All these instances of modification and analysis are parts of one or more business processes or parts of a larger workflow. That is where Business Process Management and Workflow Orchestration are used. The HIS system integration framework must contain a BPM or workflow orchestration engine that can execute these tasks and business processes in the right sequence, with the right parameters and in the right environment.
For example, a hospital administrator may issue a request to the HIS system integration framework to “ask” it if a patient’s disease and health is worsening. The HIS system integration framework, upon receiving the request event, may trigger a “SeachPatientHistory” workflow, that could in turn trigger requests to multiple adapters to retrieve patient data from multiple HIS systems, then trigger requests to a filter to eliminate unnecessary data, then trigger a set of business rules to consolidate data, then trigger a analysis engine that examines values of various parameters in the Lab reports, finally returning the patient’s history in chronological order of worsening health conditions.
Business Rules, Analysis and Intelligence
While the main function of the HIS/EMR/EHR system integration framework is to, literally, “integrate” data from multiple HIS systems, the data remains just that – data – and not usable information, until it is analyzed. The business rules engine, combined with optional analytics and business intelligence logic analyzes data that is stored in the EMR’s database for patterns, events and meaningful information.
Note that because the volume of incoming data from multiple HIS systems is very high, a real-time rules engine, real-time analytics engine or real-time BI engine is not recommended, since this will impose an abnormally high processing load on the system integration framework’s database. Instead, these engines operate on clinical data (indeed, non-clinical data too) in an offline, batch mode, normally at times when the users’ load on the system is minimal.

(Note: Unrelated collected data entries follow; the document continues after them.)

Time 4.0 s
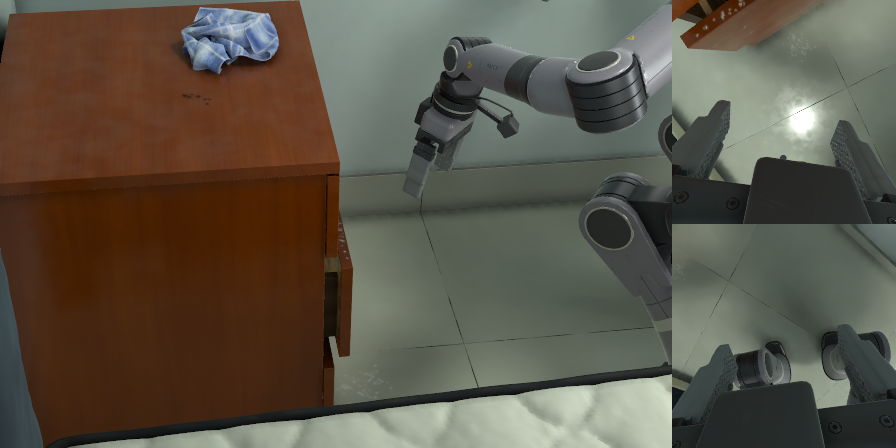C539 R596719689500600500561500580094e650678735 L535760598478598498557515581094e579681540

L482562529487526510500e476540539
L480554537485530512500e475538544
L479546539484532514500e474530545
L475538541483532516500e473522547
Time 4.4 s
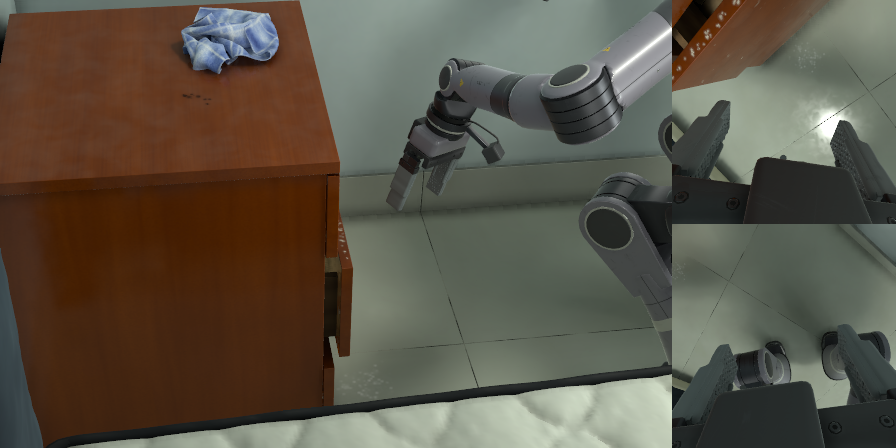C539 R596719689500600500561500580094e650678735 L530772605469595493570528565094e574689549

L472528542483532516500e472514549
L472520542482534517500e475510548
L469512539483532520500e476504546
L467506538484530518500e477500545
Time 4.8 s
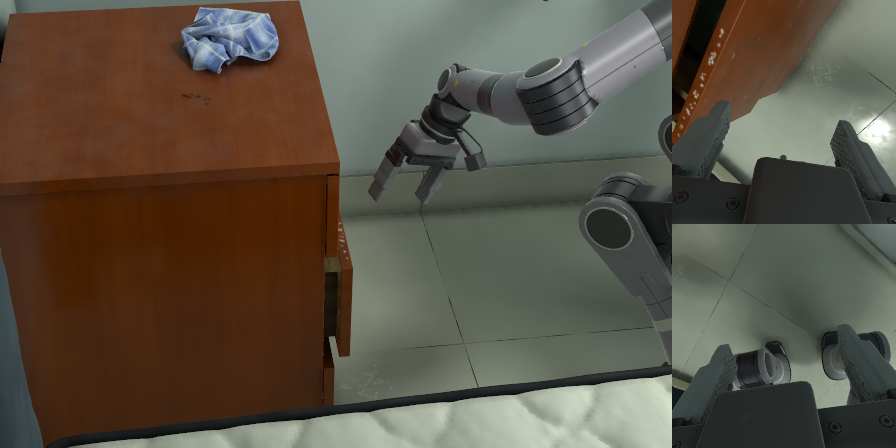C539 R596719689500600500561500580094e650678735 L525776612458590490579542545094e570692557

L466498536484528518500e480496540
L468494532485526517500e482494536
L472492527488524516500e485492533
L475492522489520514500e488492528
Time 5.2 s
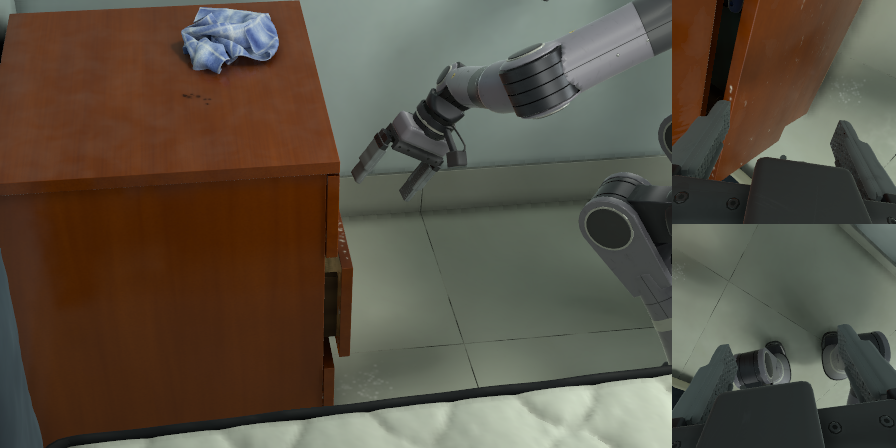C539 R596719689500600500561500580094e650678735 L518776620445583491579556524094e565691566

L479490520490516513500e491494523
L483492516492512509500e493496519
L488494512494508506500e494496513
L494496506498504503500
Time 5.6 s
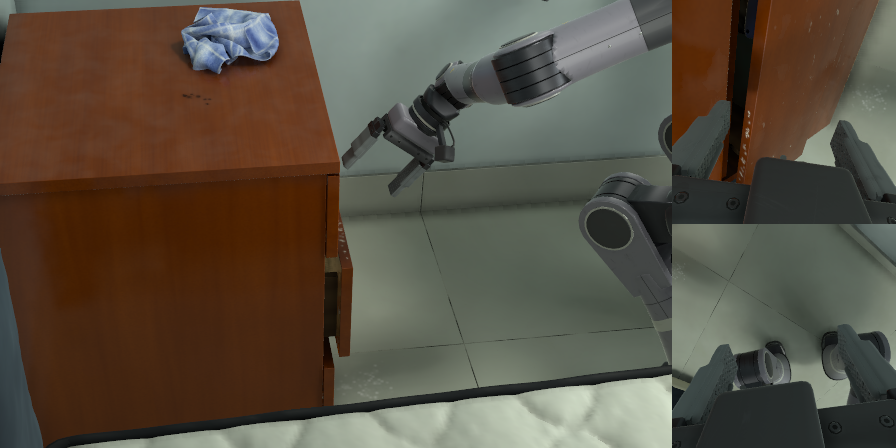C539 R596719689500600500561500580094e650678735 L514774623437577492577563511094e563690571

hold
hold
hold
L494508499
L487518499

These engines analyze the data in the EMR database and look for patterns, such as worsening health conditions of a patient, increasing visits of a patient to various hospitals, missed or erratic medications, conflicting health reports or allergy information for a patient, and much more. The results of the analysis are useful to physicians and insurance companies in improving their services to patients/customers.
Business Services (APIs)
The business functions of the system integration framework, such as “PullDataFromHIS1” or “GetPatientDataAsCCDA” or “ExportPatientEMRAsHL7” will be consumed by applications (B2B) and users (B2C). Therefore, such functions must be exposed as externally accessible, secure APIs.

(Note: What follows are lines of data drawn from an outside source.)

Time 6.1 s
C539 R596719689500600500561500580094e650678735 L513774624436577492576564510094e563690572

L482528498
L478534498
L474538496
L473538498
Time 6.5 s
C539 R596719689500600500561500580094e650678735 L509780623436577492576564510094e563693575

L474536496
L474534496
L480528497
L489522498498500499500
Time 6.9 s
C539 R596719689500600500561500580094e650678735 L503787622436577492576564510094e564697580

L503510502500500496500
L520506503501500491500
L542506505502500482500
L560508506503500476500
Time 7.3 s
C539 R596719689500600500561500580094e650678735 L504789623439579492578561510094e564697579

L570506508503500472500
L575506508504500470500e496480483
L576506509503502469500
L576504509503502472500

The APIs can be based on any open protocol, transport and messaging standards, though the recommended ones are SOAP or JSON protocols traveling over REST or HTTP or JMS, being carried as HL7 or CCDA messages. If the APIs will be consumed or called by internal or intranet applications, then they need not be secure, but if they are meant to be used by external, 3rd party applications and users, then they will need to be secured using SSL.
Such APIs will typically perform functions such as create, start, stop or modify workflows, retrieve data from HIS systems, consolidate data from multiple disparate HIS systems, send messages/data to HIS systems, monitor the health of the framework and HIS systems, and query the HIS systems for business analytics and intelligence information.
It is important to note that typically, the business service APIs are the only interfaces that the framework will publicly expose to the external world. Internal functions, services, workflows and processes of the framework cannot and should not be exposed as APIs because of security and stability concerns.